- Greg Champlain: Is that a deer tick?
- Muriel Lipschitz: No. That is.
- Greg Champlain: Great, I'm gonna die of Lyme Disease!
- Muriel Lipschitz: Oh, there's lots of ways to die in the country. You could be mangled by farm equipment. Drown in a manure pit. Did ya ever read about a family of six getting murdered on the upper East side? No, it's always in a farmhouse.
- Luke Barton: I'm the foreman around here. Sorry I'm a couple a days late, but this is the busy time of year for my stud service.
- Sara Campbell: I had no idea it was seasonal.
- Frederica Campbell: This is Sara Campbell's house?
- Melanie: Yes, it is. But I must warn you, if you're some sort of obsessed fan that's come here to dedicate your pathetic little life to her service, well, I was here first.
- Frederica Campbell: Oh! You're the wacko who was stalking my mother!
- Melanie: Yeah. She hired me. The lawyer said it'd be cheaper than getting a restraining order, so I'm in!
- [Sara presents the crew with birdhouse replicas of her barn]
- Luke Barton: She built birdhouses for fifty people?
- Frederica Campbell: Yeah, she only sleeps four hours a night. And even then, she's pressing wildflowers under her box-spring.
- Sara Campbell: My life is out of control.
- Luke Barton: How do you figure?
- Sara Campbell: My daughter just flunked out of school again, my kitchen was destroyed by a horny bull, and my producer keeps trying to convince our insurance company that we're covered for stampedes.
- Luke Barton: At least your mother's still here.

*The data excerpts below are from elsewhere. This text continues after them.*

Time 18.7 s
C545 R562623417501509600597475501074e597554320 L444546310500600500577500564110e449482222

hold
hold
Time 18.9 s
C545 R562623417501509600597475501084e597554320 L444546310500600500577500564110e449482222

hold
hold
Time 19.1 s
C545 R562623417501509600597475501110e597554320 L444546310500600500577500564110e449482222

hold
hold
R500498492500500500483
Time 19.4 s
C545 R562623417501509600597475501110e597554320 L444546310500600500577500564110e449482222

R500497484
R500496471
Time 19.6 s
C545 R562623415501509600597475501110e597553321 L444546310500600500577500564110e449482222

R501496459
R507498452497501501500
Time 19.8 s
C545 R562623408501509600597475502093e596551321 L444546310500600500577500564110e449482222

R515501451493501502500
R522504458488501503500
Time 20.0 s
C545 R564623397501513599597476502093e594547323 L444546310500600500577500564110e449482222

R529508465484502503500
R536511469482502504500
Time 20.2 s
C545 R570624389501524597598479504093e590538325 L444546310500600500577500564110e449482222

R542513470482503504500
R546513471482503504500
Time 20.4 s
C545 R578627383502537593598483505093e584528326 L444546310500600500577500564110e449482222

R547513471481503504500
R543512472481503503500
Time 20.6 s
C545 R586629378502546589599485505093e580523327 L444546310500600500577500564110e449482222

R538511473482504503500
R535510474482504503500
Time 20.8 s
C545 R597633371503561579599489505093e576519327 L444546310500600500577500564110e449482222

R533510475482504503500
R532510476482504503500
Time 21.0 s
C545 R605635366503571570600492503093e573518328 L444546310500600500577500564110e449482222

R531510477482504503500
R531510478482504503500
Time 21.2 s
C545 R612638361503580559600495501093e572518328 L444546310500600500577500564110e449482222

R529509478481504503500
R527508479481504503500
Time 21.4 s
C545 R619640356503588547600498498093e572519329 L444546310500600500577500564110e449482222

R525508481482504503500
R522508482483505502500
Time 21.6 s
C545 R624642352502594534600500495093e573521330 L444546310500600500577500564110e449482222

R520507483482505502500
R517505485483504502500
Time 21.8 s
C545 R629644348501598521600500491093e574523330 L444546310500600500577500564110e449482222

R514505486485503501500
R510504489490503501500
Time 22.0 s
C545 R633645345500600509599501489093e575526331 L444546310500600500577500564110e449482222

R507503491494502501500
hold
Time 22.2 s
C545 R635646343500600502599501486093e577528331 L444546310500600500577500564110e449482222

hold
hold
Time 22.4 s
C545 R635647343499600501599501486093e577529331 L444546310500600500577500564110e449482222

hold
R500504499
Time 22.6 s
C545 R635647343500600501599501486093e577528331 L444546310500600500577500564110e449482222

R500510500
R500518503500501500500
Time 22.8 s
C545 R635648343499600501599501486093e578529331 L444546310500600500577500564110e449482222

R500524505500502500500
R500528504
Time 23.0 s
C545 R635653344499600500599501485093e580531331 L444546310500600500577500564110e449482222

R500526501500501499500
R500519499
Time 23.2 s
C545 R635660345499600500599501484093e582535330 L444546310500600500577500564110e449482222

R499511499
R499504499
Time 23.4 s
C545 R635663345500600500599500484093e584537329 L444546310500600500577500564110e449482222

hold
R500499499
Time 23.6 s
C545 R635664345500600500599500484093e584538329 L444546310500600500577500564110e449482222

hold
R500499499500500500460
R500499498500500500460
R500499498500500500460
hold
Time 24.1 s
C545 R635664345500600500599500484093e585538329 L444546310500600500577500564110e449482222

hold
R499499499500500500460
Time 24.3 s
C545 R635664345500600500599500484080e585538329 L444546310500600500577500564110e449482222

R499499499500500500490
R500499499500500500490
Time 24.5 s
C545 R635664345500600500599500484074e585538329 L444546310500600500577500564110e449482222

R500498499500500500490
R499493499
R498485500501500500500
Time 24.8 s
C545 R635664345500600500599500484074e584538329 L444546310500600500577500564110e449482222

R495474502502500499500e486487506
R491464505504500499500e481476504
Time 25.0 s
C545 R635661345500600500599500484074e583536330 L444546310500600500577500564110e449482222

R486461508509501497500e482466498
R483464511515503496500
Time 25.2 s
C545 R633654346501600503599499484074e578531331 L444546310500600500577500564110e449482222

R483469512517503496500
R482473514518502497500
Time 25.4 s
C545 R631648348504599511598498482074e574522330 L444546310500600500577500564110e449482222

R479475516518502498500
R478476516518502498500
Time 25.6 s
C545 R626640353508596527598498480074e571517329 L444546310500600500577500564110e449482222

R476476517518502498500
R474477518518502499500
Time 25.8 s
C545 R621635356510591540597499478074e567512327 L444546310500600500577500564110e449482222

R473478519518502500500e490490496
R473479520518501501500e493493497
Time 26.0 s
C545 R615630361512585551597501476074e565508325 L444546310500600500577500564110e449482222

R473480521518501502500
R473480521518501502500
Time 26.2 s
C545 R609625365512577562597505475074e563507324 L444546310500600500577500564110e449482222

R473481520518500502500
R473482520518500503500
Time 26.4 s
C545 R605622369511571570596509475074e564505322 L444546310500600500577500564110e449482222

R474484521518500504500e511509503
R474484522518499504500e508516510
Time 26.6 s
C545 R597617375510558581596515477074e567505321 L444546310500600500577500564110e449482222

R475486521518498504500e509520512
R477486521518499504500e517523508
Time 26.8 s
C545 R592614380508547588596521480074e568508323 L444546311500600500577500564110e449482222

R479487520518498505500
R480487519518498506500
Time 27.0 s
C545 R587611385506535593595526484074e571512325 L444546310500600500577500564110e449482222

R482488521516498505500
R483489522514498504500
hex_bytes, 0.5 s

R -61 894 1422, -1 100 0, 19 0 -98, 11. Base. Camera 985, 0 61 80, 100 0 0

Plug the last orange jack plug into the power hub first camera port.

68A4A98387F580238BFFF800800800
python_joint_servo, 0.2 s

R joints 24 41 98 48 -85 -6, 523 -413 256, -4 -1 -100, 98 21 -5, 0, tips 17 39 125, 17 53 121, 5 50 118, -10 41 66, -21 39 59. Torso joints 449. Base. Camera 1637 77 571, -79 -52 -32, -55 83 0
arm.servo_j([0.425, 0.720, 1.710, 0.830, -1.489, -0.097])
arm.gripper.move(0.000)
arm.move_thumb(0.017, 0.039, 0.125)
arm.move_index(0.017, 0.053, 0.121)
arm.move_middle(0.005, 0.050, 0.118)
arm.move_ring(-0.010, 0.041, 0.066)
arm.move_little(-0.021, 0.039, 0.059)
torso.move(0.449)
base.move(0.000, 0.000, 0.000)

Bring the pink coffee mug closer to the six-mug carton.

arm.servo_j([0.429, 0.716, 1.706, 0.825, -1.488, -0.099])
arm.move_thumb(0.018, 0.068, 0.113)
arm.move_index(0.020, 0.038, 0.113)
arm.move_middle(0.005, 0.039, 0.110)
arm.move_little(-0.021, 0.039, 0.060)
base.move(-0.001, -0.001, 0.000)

- Sara Campbell: Well, that's only cuz I told her you were gonna chop wood in a Speedo. You don't have to do it.
- [Sara attempts to sheer wool from a sheep]
- Luke Barton: You're not doin' it right. Just clamp it between your legs and go fast.
- Sara Campbell: Have you met my ex-husband?
- Sara Campbell: I thought moving to the country was gonna make my life simpler.
- Luke Barton: Life ain't simple, no matter where you live. Although if you lived yours somewhere else, it might make mine a lot simpler.
- Sara Campbell: Melanie, I see you've glued a pine cone to your head again. There's alcohol in what's left of the kitchen.
- Melanie: Will that dissolve the glue?
- Sara Campbell: No. I'd like a drink.
- Sara Campbell: Mom, where are you going?
- Muriel Lipschitz: Luke's pushing Greg's car out of the mud. He's wet. He's muddy. We don't get cable out here.